• Wayfarer
    23k
    For Thomism matter is inscrutable and form is intelligible, and reality is a combination of the two.Leontiskos

    Which is an adaption of Aristotelian hylomorphism. I can really see the sense of that. I think it's an awareness that is overall lacking in Eastern philosophy. (I wonder if we would have templates, a concept so ubiquitous in modern manufacturing and industrial organisation, had we not had the Forms to begin with.)

    The article says:

    Metaphysical realism is not the same as scientific realism
    Paine

    I get that, but in practice they are often not differentiated.

    The point of the phenomenological article I referenced is pertinent. It begins:

    From a phenomenological perspective, in everyday life, we see the objects of our experience such as physical objects, other people, and even ideas as simply real and straightforwardly existent. In other words, they are “just there.” We don’t question their existence; we view them as facts.

    When we leave our house in the morning, we take the objects we see around us as simply real, factual things—this tree, neighboring buildings, cars, etc.
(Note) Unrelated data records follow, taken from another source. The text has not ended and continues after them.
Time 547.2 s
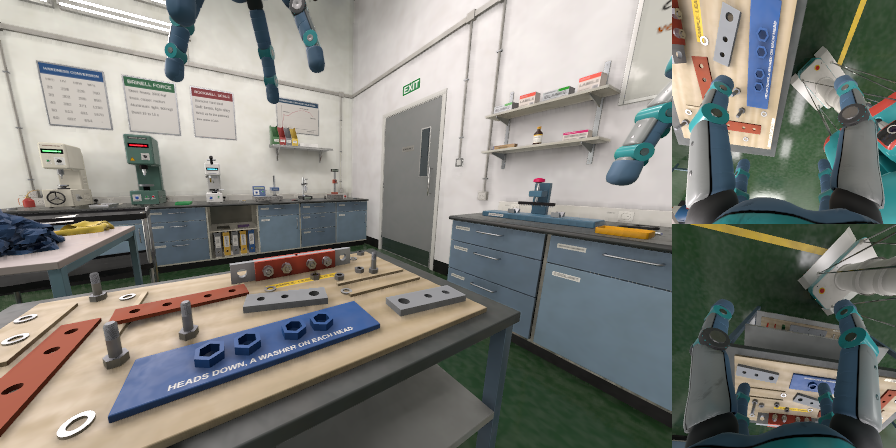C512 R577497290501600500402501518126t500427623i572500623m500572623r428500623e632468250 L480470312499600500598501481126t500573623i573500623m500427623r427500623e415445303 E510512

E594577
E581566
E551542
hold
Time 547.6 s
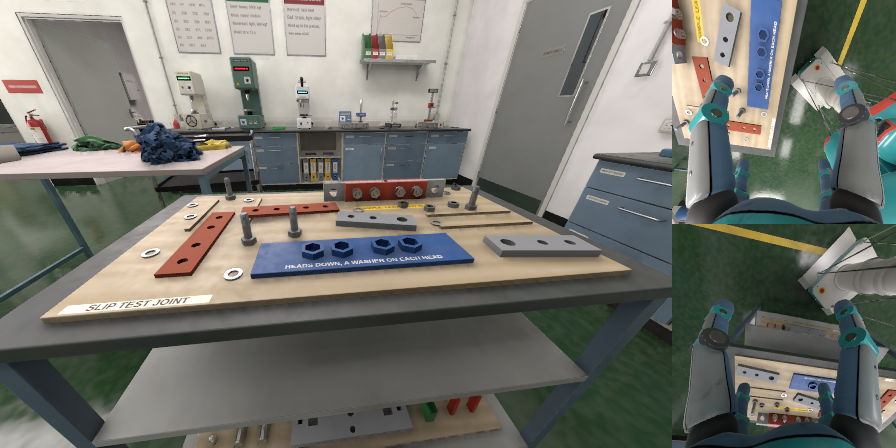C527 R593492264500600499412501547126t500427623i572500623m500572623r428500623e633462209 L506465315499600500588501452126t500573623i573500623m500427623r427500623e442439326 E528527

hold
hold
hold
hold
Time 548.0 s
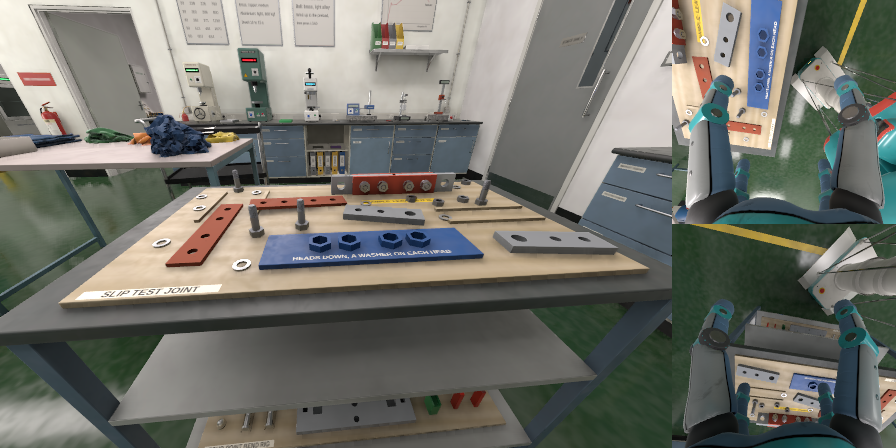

This attitude or perspective, which is usually unrecognized as a perspective, Edmund Husserl terms the “natural attitude” or the “natural theoretical attitude.” ...

    ...Husserl claimed that “being” can never be collapsed entirely into being in the empirical world: any instance of actual being, he argued, is necessarily encountered upon a horizon that encompasses facticity but is larger than facticity. Indeed, the very sense of facts of consciousness as such, from a phenomenological perspective, depends on a wider horizon of consciousness that usually remains unexamined.

    Today's culture is inclined to view the natural attitude - call it direct realism for argument's sake - as normative, and the questioning of it an imposition on basic common sense. Whereas classical philosophy East and West understands the human condition as fundamentally imperfect or flawed - the myth of the Fall, or of Avidya/ignorance (not to be conflated, although with some common grounds.) That is even present in Heidegger's 'verfallen' albeit shorn of any religious undertone, foreshadowed by the last paragraph of that passage. But then existentialism and phenomenology recognise this, in a way that Anglo philosophy generally does not.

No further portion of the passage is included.